If $ \Sigma$ is an alphabet (a set of symbols), then the Kleene star of $ \Sigma$, denoted $ \Sigma^*$, is the set of all strings of finite length consisting of symbols in $ \Sigma$, including the empty string $ \lambda$.

If $ S$ is a set of strings, then the Kleene star of $ S$, denoted $ S^*$, is the smallest superset of $ S$ that contains $ \lambda$ and is closed under the string concatenation operation. That is, $ S^*$ is the set of all strings that can be generated by concatenating zero or more strings in $ S$.

The definition of Kleene star can be generalized so that it operates on any monoid $ (M, \ensuremath{+\hspace{-1ex}+})$, where $ \ensuremath{+\hspace{-1ex}+}$ is a binary operation on the set $ M$. If $ e$ is the identity element of $ (M, \ensuremath{+\hspace{-1ex}+})$ and $ S$ is a subset of $ M$, then $ S^*$ is the smallest superset of $ S$ that contains $ e$ and is closed under $ \ensuremath{+\hspace{-1ex}+}$.

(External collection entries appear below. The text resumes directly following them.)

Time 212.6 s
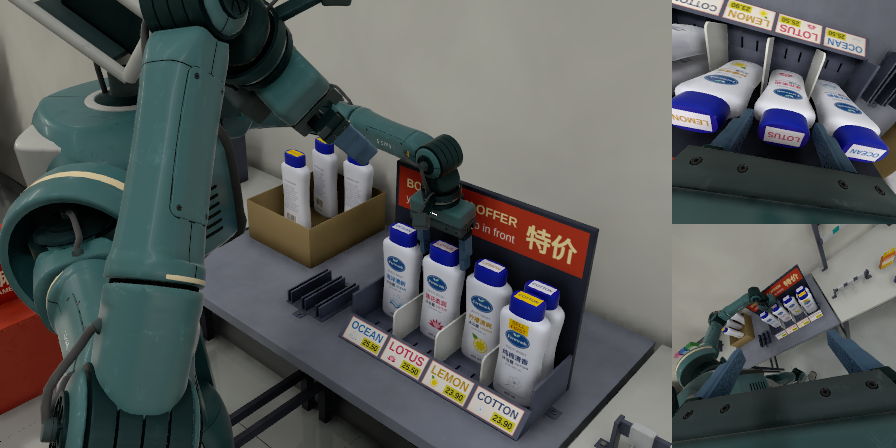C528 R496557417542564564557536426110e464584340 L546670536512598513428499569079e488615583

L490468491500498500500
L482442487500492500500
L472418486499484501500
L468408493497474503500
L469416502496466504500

$\displaystyle \Sigma = \left\{ a, b \right\}$   $\displaystyle \Sigma^* = \left\{ \lambda, a, b, aa, ab, ba, bb, aaa, \dots \right\}$  
$\displaystyle S = \left\{ ab, cd \right\}$   $\displaystyle S^* = \left\{ \lambda, ab, cd, abab, abcd, cdab, cdcd, ababab, \dots \right\}$  

"Kleene star" is owned by Logan.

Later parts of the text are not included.